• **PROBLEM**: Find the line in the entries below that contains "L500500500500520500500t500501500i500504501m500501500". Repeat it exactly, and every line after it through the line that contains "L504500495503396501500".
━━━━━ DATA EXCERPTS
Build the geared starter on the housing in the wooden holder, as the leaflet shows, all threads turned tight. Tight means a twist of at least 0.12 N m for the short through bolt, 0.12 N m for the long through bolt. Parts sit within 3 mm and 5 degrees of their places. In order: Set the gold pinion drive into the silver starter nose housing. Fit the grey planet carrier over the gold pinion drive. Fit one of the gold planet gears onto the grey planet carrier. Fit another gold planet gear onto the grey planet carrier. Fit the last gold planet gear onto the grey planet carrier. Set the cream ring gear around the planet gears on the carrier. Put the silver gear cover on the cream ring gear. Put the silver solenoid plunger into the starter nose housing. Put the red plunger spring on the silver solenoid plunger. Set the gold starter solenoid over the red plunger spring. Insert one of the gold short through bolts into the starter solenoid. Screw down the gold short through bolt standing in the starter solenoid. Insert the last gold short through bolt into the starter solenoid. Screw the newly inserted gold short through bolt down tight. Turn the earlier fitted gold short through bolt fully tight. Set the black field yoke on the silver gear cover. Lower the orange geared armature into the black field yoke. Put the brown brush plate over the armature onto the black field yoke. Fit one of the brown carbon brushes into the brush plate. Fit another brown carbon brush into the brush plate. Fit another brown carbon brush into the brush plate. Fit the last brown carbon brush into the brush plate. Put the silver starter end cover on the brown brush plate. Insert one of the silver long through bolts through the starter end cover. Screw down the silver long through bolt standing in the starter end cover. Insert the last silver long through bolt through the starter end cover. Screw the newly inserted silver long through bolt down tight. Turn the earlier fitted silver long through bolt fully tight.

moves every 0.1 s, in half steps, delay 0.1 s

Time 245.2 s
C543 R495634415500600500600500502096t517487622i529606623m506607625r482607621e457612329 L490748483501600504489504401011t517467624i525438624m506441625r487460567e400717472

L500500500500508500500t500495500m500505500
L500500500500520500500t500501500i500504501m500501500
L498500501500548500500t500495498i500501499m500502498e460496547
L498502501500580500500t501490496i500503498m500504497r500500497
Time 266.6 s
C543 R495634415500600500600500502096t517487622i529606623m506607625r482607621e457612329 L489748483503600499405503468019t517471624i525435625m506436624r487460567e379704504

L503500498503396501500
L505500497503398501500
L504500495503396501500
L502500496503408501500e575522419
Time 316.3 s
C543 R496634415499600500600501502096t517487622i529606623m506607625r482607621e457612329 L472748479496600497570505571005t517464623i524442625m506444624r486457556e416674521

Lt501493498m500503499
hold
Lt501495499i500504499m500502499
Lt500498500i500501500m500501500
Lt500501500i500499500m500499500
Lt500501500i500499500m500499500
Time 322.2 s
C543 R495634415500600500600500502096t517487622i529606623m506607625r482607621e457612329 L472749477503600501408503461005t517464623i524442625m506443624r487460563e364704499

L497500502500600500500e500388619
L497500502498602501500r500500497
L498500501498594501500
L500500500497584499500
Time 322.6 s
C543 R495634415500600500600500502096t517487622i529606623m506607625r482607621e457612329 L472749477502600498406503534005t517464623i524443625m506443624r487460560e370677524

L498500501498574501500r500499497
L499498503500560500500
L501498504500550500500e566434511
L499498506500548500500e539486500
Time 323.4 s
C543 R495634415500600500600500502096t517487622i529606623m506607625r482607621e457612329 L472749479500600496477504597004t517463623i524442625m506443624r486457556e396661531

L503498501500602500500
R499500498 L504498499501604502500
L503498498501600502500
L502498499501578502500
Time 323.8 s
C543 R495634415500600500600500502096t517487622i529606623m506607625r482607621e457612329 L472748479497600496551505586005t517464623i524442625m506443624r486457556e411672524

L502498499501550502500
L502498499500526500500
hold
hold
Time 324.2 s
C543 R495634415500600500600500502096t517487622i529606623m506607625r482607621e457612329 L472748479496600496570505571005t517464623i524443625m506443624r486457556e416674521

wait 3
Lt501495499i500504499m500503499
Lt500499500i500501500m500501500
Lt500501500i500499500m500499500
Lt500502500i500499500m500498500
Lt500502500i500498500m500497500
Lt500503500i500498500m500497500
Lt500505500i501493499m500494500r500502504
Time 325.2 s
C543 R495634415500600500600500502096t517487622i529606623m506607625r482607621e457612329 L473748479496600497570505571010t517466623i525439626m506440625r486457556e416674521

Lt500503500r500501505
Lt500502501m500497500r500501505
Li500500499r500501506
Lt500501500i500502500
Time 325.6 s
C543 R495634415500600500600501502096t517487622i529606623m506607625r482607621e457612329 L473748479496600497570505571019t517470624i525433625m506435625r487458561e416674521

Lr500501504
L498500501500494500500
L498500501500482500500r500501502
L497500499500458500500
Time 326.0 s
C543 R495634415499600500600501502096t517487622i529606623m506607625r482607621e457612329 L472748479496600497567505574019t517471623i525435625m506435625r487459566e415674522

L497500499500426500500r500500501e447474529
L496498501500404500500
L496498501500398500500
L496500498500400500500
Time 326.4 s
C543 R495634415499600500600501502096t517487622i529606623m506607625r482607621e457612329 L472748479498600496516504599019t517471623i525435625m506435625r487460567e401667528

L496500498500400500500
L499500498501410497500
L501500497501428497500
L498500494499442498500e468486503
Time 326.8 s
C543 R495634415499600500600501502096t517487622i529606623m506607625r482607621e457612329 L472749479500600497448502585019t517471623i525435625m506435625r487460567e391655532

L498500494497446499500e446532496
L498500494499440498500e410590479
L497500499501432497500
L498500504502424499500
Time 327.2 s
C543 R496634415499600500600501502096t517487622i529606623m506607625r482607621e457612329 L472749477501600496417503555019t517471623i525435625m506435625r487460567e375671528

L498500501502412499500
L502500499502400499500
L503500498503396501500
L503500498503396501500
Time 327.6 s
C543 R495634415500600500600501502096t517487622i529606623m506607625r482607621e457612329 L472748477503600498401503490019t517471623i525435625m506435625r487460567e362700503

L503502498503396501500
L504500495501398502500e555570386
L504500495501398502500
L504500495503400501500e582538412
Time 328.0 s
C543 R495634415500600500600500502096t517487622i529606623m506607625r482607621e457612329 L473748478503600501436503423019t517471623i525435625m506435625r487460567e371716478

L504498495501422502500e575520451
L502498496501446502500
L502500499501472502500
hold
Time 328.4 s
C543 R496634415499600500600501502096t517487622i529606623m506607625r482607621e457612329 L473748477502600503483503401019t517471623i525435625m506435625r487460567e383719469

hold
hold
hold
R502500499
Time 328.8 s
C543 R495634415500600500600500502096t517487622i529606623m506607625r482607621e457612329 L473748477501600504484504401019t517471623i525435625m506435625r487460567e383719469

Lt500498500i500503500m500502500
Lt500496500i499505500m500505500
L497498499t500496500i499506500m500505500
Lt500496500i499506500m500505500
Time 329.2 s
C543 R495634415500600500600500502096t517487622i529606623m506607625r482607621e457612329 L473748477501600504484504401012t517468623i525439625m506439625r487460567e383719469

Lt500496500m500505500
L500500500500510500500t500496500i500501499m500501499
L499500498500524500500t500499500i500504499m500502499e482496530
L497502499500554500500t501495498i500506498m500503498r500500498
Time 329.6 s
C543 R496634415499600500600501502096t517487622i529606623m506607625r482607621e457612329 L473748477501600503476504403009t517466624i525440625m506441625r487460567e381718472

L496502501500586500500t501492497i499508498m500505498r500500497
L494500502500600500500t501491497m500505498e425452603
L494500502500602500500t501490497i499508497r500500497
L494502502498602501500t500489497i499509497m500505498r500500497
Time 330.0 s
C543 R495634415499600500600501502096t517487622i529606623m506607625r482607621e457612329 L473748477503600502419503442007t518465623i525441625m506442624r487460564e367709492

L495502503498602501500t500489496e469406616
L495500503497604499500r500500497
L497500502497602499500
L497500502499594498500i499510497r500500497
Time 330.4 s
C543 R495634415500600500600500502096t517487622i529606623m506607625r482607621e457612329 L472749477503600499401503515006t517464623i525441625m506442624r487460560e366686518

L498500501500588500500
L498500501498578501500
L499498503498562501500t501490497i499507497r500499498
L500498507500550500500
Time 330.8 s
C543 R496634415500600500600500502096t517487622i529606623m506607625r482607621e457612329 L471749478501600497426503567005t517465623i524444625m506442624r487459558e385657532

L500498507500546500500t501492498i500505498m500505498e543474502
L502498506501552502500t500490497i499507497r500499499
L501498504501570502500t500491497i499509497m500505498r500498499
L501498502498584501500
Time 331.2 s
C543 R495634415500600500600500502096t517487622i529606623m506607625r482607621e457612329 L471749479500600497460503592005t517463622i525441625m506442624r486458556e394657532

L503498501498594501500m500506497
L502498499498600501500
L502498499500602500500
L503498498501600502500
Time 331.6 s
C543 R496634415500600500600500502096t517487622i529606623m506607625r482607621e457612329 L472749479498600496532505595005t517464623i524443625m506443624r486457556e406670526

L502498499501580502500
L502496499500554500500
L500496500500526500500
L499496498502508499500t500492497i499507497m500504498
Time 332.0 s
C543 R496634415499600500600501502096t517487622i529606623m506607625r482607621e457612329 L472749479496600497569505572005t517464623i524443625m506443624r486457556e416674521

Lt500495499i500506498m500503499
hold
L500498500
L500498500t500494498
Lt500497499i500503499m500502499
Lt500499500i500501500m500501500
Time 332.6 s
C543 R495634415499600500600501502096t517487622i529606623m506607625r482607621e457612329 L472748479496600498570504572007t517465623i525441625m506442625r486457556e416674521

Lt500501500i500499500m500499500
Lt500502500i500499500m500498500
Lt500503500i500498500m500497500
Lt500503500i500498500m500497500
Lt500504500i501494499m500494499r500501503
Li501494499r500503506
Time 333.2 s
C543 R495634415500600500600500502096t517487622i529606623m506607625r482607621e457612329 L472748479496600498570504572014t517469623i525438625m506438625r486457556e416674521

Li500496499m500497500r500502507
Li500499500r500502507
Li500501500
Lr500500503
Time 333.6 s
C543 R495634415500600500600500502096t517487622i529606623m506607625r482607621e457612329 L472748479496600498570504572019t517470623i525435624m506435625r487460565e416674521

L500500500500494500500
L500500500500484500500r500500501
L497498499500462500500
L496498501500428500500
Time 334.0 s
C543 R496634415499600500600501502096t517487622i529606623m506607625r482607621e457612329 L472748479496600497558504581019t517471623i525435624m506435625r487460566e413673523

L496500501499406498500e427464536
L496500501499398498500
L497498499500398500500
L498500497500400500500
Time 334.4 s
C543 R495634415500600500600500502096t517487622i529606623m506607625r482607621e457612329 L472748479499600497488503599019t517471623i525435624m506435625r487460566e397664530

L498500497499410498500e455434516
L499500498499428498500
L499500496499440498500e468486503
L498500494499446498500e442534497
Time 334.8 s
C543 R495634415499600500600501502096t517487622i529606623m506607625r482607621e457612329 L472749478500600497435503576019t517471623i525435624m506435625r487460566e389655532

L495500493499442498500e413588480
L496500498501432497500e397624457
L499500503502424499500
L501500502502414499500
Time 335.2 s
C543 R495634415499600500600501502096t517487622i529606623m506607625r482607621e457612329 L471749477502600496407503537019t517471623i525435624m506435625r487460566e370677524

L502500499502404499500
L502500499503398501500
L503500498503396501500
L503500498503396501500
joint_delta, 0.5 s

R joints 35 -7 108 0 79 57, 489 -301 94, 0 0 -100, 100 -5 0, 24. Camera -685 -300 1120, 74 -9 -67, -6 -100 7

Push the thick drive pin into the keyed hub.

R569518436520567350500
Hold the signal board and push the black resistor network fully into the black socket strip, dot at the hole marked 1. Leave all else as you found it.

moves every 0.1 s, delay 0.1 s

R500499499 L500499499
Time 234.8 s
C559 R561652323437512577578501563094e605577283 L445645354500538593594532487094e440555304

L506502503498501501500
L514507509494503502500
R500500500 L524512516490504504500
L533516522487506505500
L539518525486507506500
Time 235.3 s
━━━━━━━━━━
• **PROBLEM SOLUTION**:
L500500500500520500500t500501500i500504501m500501500
L498500501500548500500t500495498i500501499m500502498e460496547
L498502501500580500500t501490496i500503498m500504497r500500497
Time 266.6 s
C543 R495634415500600500600500502096t517487622i529606623m506607625r482607621e457612329 L489748483503600499405503468019t517471624i525435625m506436624r487460567e379704504

L503500498503396501500
L505500497503398501500
L504500495503396501500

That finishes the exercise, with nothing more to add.